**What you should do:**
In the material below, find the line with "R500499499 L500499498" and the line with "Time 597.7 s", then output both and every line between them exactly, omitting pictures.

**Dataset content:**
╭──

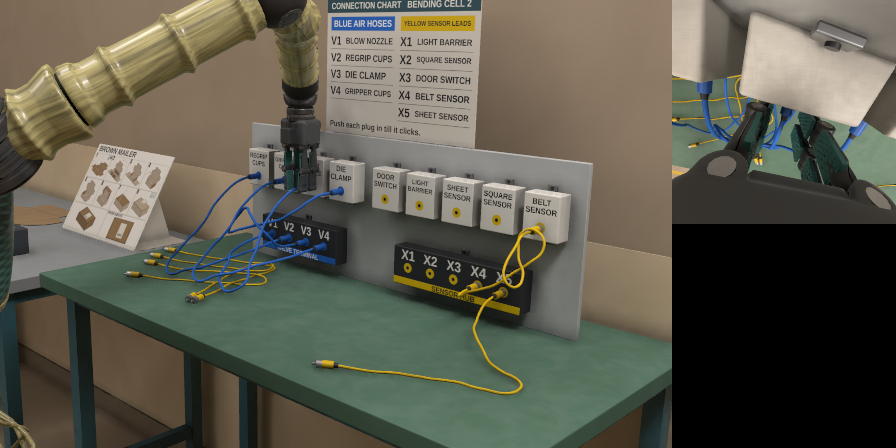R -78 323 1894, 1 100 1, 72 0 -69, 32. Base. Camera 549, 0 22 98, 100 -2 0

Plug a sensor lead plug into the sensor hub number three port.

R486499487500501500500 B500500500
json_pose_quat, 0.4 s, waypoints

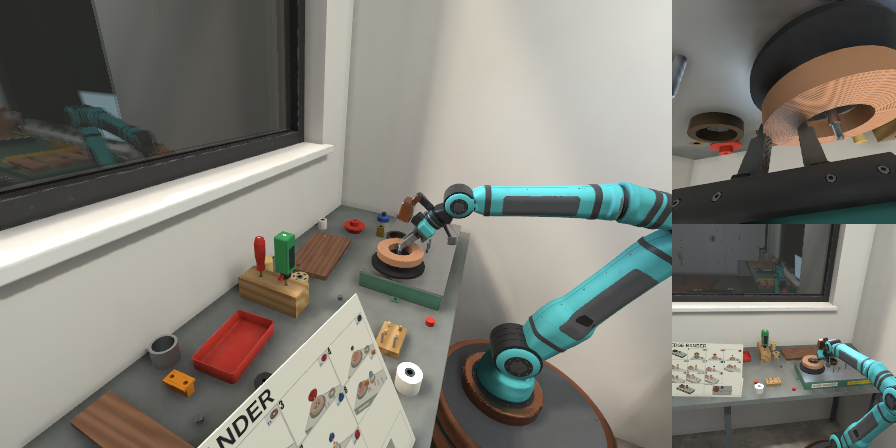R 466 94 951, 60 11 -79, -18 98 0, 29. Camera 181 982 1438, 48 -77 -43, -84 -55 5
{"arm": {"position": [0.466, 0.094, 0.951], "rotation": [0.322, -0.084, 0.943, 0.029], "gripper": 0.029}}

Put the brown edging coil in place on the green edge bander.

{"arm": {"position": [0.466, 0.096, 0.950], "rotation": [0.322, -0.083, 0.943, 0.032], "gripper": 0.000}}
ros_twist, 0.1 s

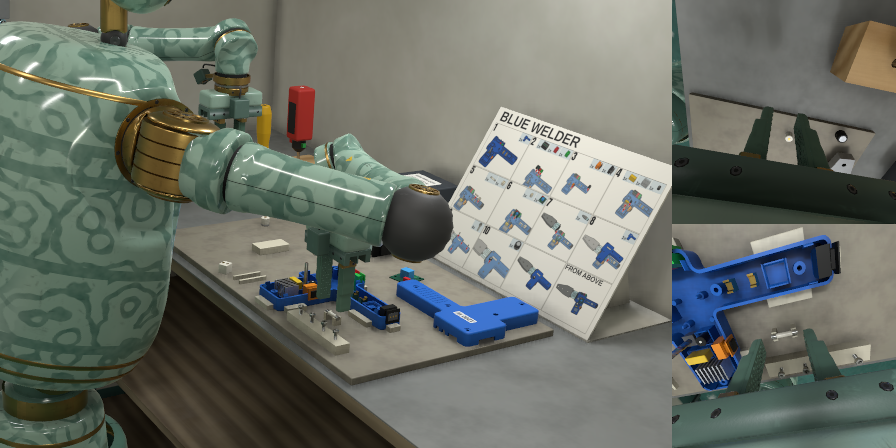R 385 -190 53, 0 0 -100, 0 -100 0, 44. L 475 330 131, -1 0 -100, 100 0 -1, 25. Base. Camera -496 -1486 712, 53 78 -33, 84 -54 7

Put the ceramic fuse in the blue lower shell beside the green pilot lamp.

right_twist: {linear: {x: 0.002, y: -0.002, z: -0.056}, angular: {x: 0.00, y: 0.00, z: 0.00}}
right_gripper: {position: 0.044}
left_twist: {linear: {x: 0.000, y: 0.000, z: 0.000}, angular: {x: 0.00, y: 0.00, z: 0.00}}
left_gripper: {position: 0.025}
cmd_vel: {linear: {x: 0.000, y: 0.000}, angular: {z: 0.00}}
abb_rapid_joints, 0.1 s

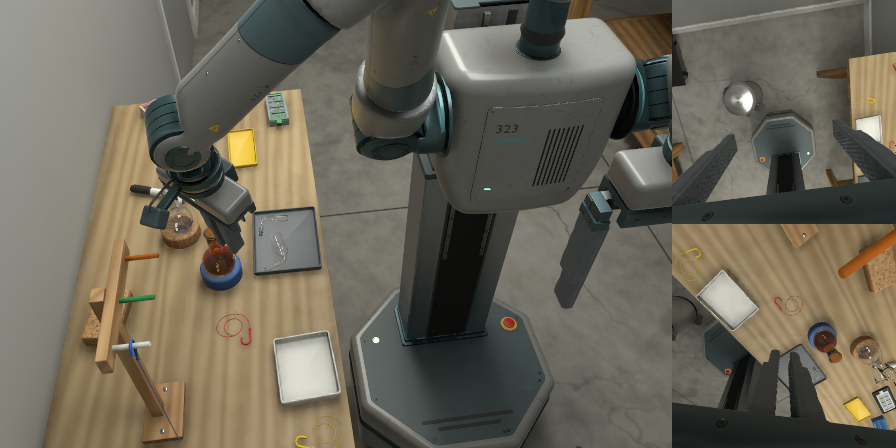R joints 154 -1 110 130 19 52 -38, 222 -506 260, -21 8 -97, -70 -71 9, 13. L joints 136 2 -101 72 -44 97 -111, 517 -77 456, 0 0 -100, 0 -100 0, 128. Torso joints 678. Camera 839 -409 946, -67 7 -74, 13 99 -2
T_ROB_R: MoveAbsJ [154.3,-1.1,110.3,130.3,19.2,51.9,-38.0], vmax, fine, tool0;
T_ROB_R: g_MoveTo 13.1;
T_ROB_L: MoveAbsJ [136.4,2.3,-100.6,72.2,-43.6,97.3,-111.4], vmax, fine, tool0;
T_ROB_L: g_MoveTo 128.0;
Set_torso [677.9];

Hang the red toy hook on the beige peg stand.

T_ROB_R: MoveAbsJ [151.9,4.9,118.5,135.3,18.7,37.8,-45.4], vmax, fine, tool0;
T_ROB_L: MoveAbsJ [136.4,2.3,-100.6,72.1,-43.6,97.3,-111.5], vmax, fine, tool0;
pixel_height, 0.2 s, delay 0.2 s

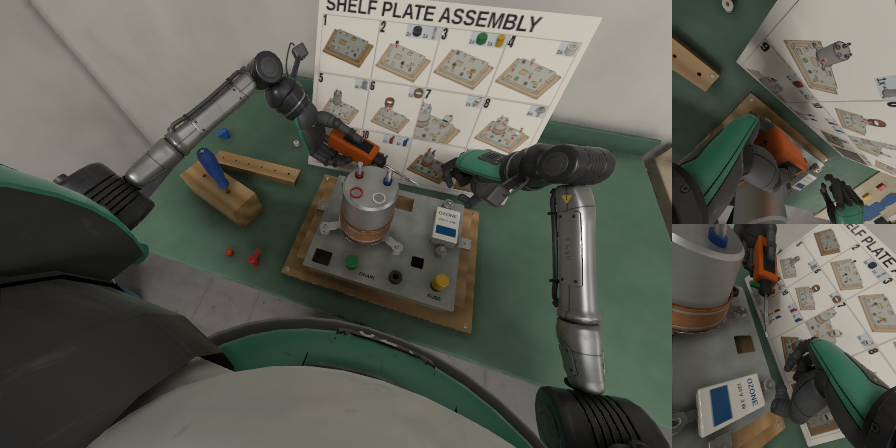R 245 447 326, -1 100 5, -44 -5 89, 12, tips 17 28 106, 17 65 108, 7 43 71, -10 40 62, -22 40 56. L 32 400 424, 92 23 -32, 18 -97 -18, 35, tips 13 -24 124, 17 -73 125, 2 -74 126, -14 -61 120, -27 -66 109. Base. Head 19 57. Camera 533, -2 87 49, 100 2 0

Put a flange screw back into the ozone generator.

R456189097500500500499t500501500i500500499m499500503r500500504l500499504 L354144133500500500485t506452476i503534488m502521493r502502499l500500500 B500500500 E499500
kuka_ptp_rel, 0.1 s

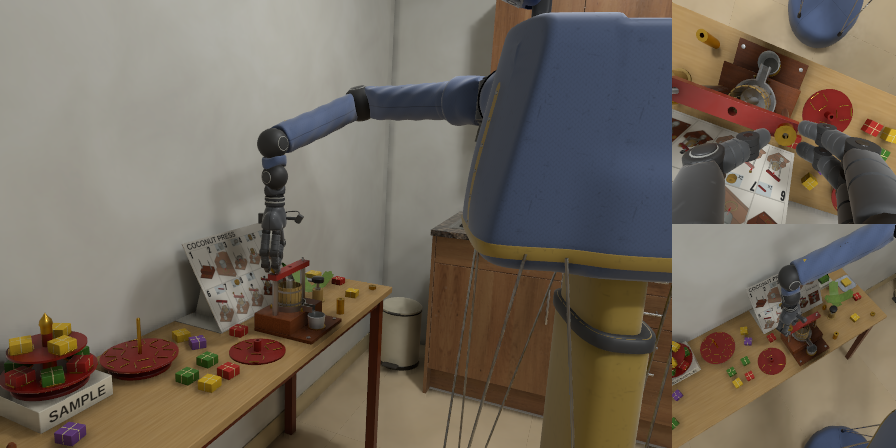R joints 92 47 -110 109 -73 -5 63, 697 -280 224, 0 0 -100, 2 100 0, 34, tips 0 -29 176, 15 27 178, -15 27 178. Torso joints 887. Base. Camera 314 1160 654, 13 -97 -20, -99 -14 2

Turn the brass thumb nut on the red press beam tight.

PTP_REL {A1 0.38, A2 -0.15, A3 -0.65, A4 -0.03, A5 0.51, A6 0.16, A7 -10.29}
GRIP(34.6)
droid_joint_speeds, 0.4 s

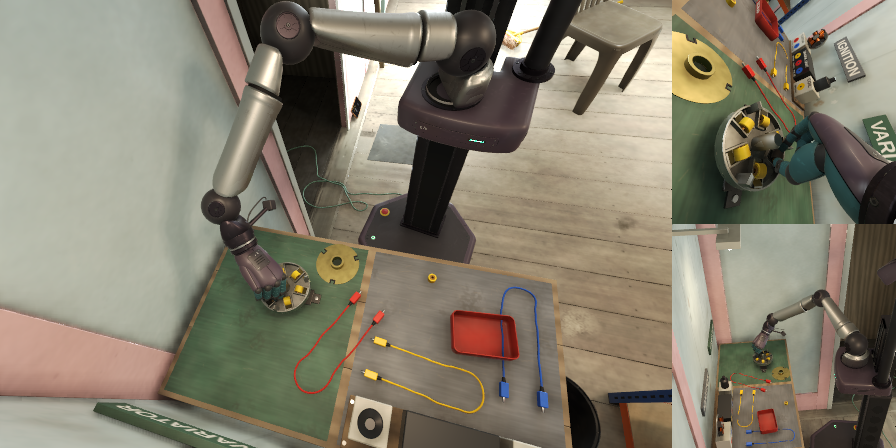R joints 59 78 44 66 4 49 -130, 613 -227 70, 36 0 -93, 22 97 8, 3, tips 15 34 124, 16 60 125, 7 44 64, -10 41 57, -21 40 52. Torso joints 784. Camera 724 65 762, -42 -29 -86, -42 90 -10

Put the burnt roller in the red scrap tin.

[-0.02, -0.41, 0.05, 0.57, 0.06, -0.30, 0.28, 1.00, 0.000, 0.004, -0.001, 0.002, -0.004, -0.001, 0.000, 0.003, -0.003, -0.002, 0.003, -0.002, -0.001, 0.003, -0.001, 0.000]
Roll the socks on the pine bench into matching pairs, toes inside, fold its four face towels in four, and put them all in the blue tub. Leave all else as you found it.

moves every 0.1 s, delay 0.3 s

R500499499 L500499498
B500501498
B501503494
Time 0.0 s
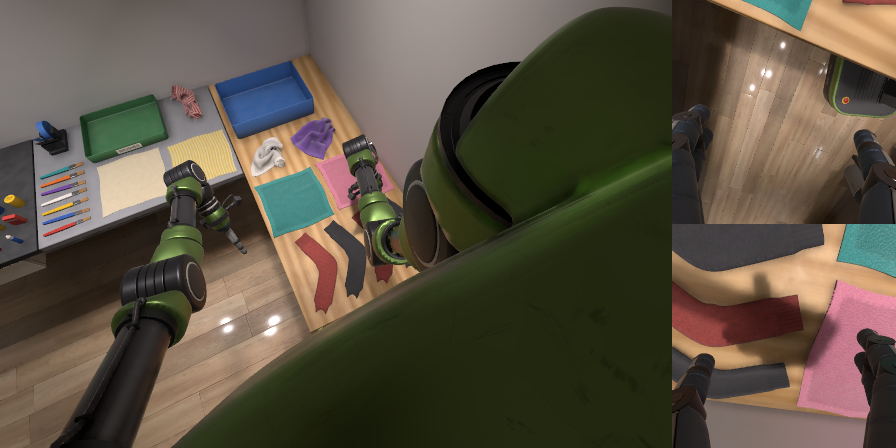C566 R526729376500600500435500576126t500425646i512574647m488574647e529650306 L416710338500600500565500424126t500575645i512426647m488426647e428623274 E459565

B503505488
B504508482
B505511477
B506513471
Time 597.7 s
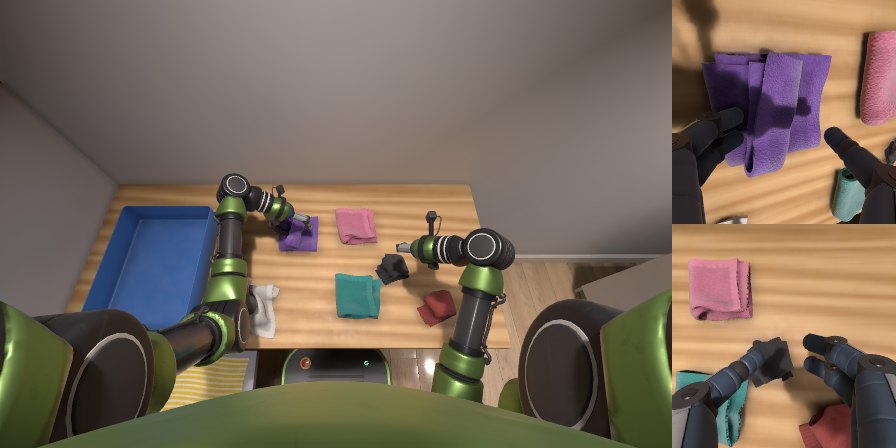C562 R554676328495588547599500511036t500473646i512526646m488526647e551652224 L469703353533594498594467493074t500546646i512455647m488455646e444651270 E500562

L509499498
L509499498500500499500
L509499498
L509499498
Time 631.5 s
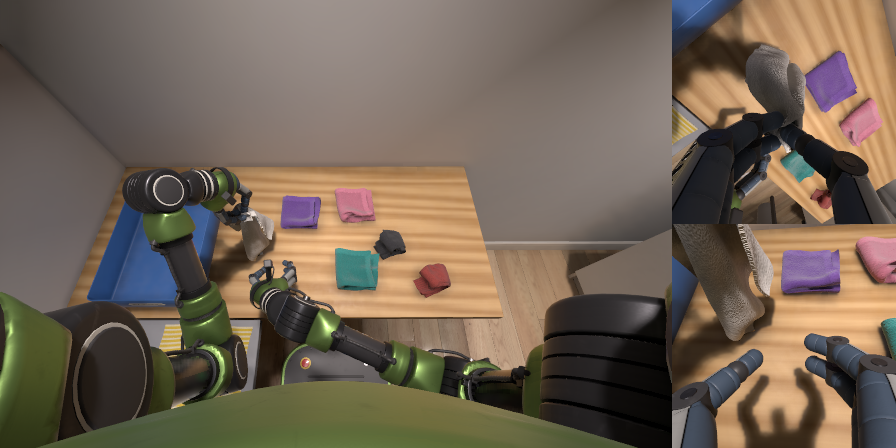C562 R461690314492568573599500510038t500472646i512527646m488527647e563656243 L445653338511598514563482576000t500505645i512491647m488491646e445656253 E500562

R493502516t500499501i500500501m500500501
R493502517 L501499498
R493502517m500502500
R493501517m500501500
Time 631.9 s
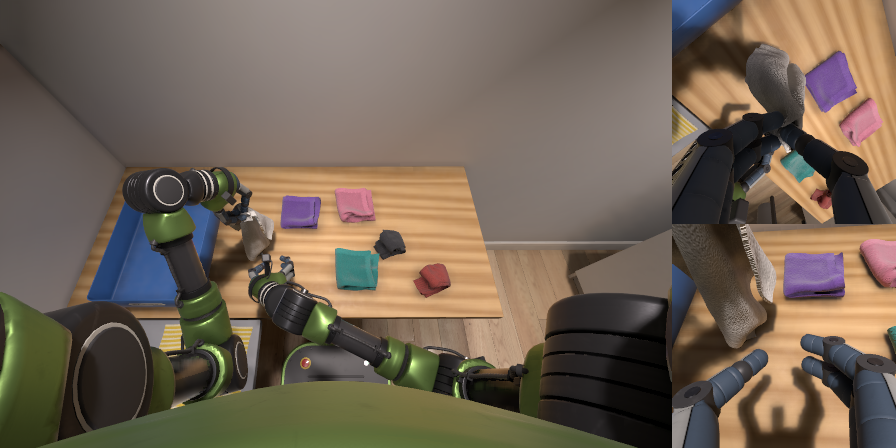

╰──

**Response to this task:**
R500499499 L500499498
B500501498
B501503494
Time 0.0 s
C566 R526729376500600500435500576126t500425646i512574647m488574647e529650306 L416710338500600500565500424126t500575645i512426647m488426647e428623274 E459565

B503505488
B504508482
B505511477
B506513471
Time 597.7 s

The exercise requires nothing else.